Soyuz TM-17 was the 17th expedition to the Russian Space Station Mir.

At 7:37:11 a.m. Moscow time (MT), on 1994 January 14, Soyuz TM-17 separated from the forward port of the Mir station. At 7:43:59 a.m., the Mission Control Center in Korolev (TsUP) ordered Tsibliyev to steer Soyuz TM-17 to within 15 metres of the Kristall module to begin photography of the APAS-89 docking system. At 7:46:20 a.m., Tsibliyev complained that Soyuz TM-17 was handling sluggishly. Serebrov, standing by for photography in the orbital module, then asked Tsibliyev to move the spacecraft out of the station plane because it was coming close to one of the solar arrays. In Mir, Viktor Afanasyev ordered Valeri Polyakov and Yuri Usachyov to evacuate to the Soyuz TM-18 spacecraft. At 7:47:30 a.m., controllers in the TsUP saw the image from Soyuz TM-17's external camera shake violently, and Serebrov reported that Soyuz TM-17 had hit Mir. The TsUP then lost communications with Mir and Soyuz TM-17. Intermittent communications were restored with Soyuz TM-17 at 7:52 a.m. Voice communications with Mir were not restored until 8:02 a.m. Inspection of Soyuz TM-17 indicated no serious damage. In this connection, the Russians revealed that they had studied contingency reentries by depressurized spacecraft in the wake of the Soyuz 11 accident. The Mir cosmonauts did not feel the impact, though the station's guidance system registered angular velocity and switched to free flying mode.
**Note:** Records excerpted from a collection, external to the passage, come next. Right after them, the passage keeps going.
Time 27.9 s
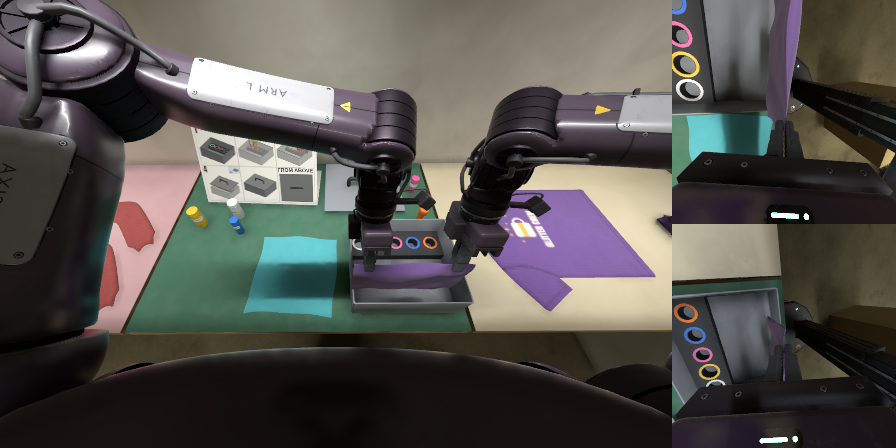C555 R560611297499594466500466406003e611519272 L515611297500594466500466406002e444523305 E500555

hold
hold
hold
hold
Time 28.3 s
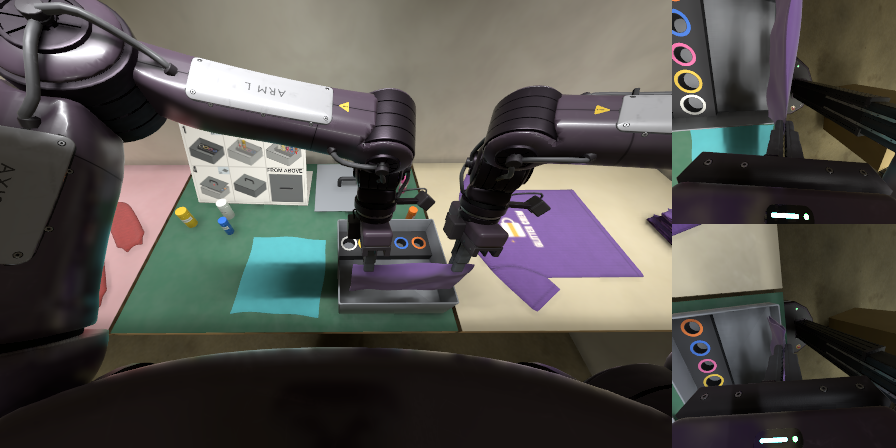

Later analysis indicated that the right side of the orbital module had struck Mir two glancing blows 2 seconds apart. The impact point was on Kristall, near its connection to the Mir base block. The cause of the impact was traced to a switch error: the hand controller in the orbital module which governed braking and acceleration was switched on, disabling the equivalent hand controller (the left motion control lever) in the descent module. Tsibliyev was able to use the right lever to steer the Soyuz past Mir's solar arrays, antennas, and docking ports after it became clear impact was inevitable.